Tim also visited a club in Sicily, where many asylum seekers arrive from Africa, to explore the possibility of a European-wide project. He planned a third trip, to see a table tennis programme in Holland working with asylum seekers. However, Covid prevented this visit from taking place until later.
Extending into the wider community
Inspired by what he witnessed and learnt during his Fellowship, Tim and BTTC have introduced two initiatives. Both are aimed as spreading the benefits of table tennis and participation to a wider community, far beyond Brighton.
Mirroring the Parkrun model, Tim and his team have launched ‘AllStars TT’, which is “for anyone, anywhere, any table, any time. It’s a new model for mass participation community table tennis. It’s completely free and anyone can play, anywhere in the world”.
Using an app, anyone playing table tennis – be they in a refugee camp, in prison, or in Brighton – can log their games, and work towards milestone t-shirts. Already, 2,000 have registered and played 150,000 games of table tennis. It can only grow from here.
The second initiative is aimed at helping other sports clubs and community groups learn from the Brighton model, so they too can become diverse and inclusive organisations.
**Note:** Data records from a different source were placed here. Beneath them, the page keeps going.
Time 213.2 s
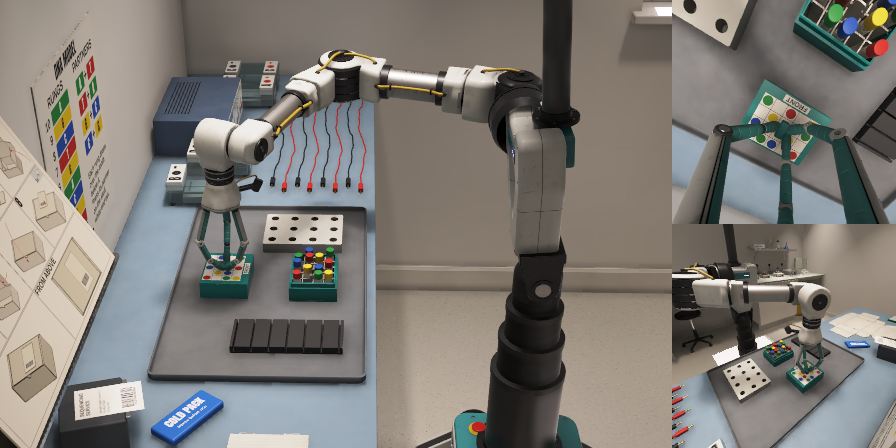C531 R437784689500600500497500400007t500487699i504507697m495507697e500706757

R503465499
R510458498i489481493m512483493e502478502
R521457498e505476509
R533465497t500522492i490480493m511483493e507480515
BTCC has developed a free course, called ‘Building a Grassroots Community’ based on its own experiences, which helps participants work towards building resilient communities, share ideas and learn from each.
Why table tennis?
Tim says it is universal - even when you don’t speak the same language, you are close enough to your opponent to make eye contact, to smile, and to communicate through body language.
You can improve very quickly so you are soon invested in it. It’s fun and works on every level, from the weakest to the strongest.
“When people pick up a table tennis bat you can visibly see them leaving the baggage that they brought with them behind. This could be anything from a child who has been bullied on social media, a homeless person worried about where they will sleep tonight, a prisoner that knows he will go back to his cell and be locked up again, to family members killed back home in Syria.
“I always think about Za’atari and that table in a house with a scarf as a net. If they can play AllStars TT as part of a shared experience, it is so exciting for us and the club. It’s grassroots, it’s free, it’s bottom up.”
The views and opinions expressed by any Fellow are those of the Fellow and not of the Churchill Fellowship or its partners, which have no responsibility or liability for any part of them.